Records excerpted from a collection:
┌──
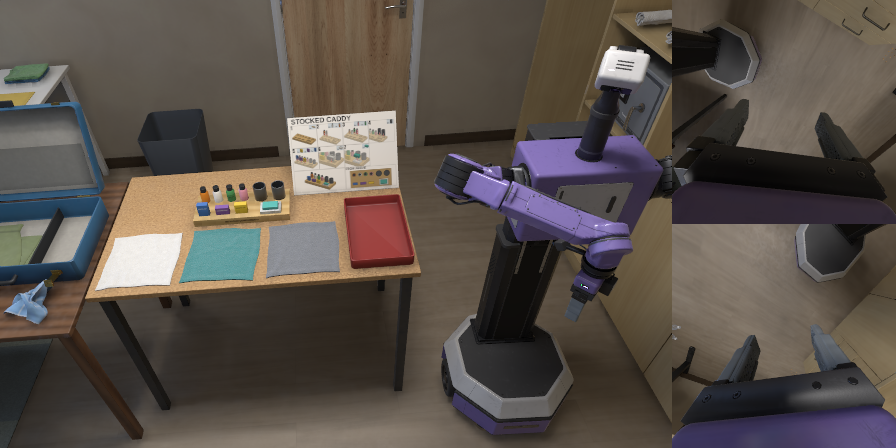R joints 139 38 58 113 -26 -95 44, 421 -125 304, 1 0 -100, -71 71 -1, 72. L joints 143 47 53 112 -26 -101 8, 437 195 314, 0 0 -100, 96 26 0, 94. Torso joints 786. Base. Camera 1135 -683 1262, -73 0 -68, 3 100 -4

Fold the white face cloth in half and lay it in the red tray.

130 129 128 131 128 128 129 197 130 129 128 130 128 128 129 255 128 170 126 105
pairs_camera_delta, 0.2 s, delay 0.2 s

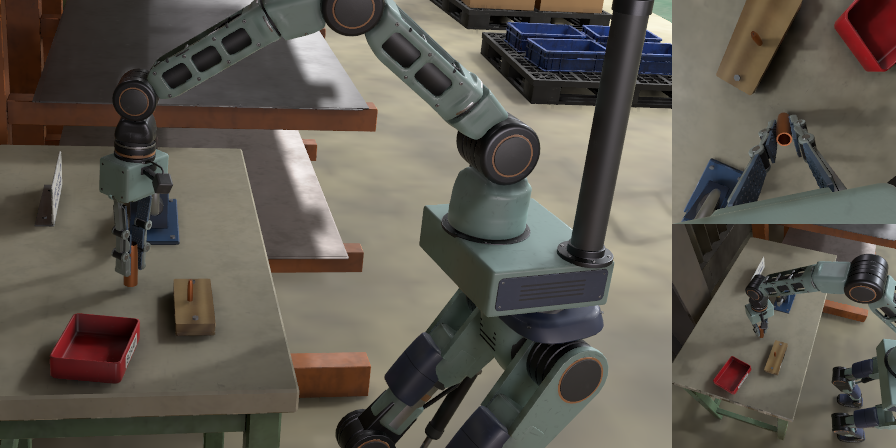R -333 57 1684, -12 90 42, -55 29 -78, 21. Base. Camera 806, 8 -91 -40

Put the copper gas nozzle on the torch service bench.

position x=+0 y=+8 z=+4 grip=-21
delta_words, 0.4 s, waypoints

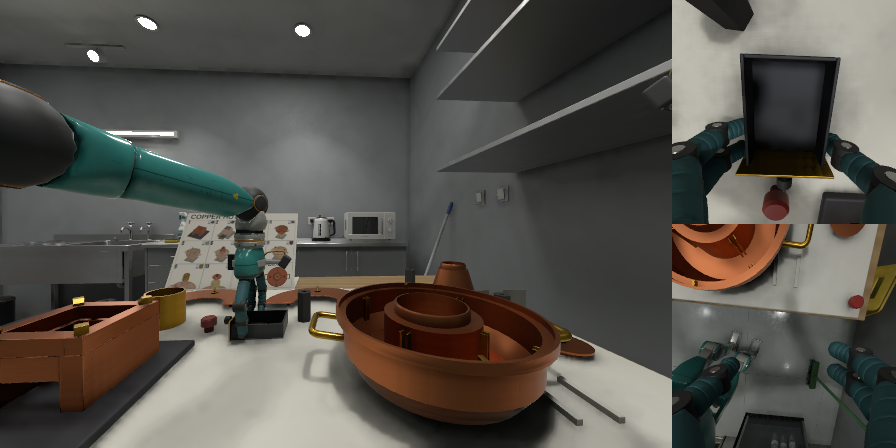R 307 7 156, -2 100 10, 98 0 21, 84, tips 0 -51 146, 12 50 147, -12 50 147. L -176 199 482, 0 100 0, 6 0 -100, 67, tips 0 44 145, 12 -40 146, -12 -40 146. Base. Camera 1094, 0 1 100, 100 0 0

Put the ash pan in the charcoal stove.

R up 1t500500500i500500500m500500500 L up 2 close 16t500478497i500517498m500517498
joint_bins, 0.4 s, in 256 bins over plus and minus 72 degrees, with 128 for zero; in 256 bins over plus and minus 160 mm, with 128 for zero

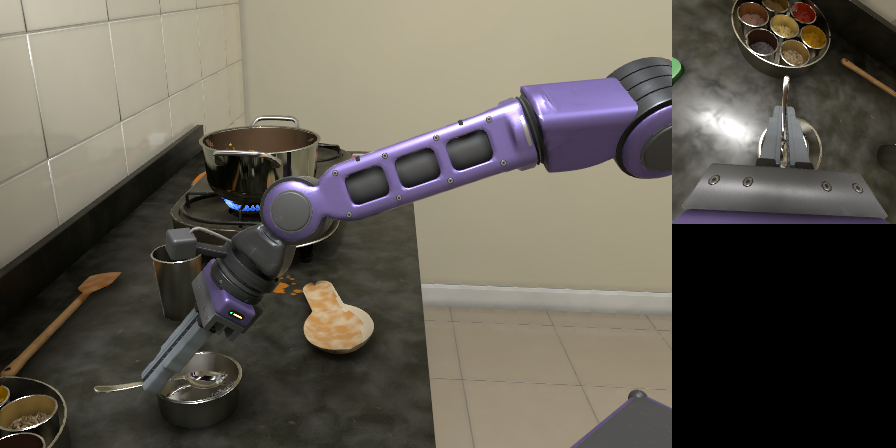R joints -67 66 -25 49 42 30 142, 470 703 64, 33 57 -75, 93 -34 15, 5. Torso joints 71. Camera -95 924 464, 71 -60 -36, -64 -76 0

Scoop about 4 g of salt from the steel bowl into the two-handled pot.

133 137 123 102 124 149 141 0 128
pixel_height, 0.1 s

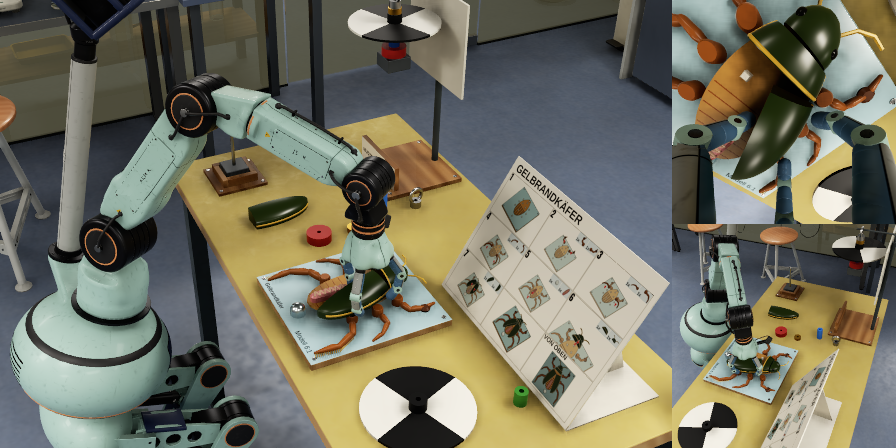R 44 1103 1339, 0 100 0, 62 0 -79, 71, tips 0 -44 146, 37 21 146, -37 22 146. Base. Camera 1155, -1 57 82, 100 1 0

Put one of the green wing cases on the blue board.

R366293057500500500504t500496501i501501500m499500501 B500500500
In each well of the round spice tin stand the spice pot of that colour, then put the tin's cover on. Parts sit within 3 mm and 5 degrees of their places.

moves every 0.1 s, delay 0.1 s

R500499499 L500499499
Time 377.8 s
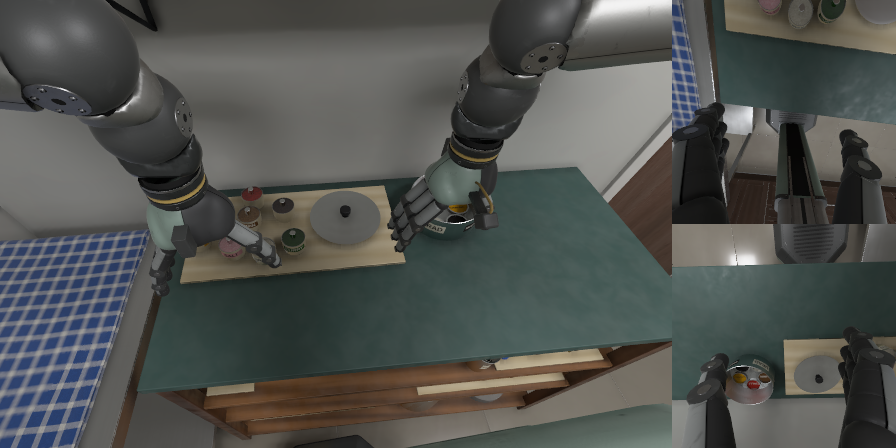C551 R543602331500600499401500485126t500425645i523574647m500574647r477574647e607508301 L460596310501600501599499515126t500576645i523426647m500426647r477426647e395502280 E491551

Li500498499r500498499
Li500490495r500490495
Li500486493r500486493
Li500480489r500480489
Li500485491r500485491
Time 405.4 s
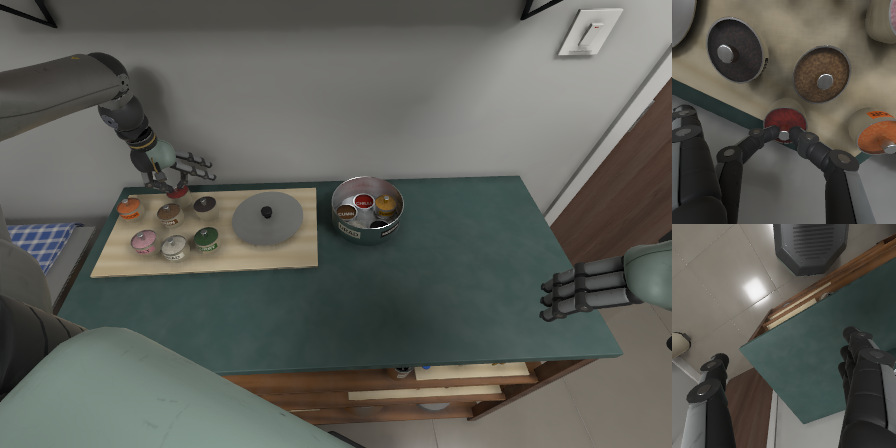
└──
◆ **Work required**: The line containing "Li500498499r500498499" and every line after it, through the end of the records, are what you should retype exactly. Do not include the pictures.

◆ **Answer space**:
Li500498499r500498499
Li500490495r500490495
Li500486493r500486493
Li500480489r500480489
Li500485491r500485491
Time 405.4 s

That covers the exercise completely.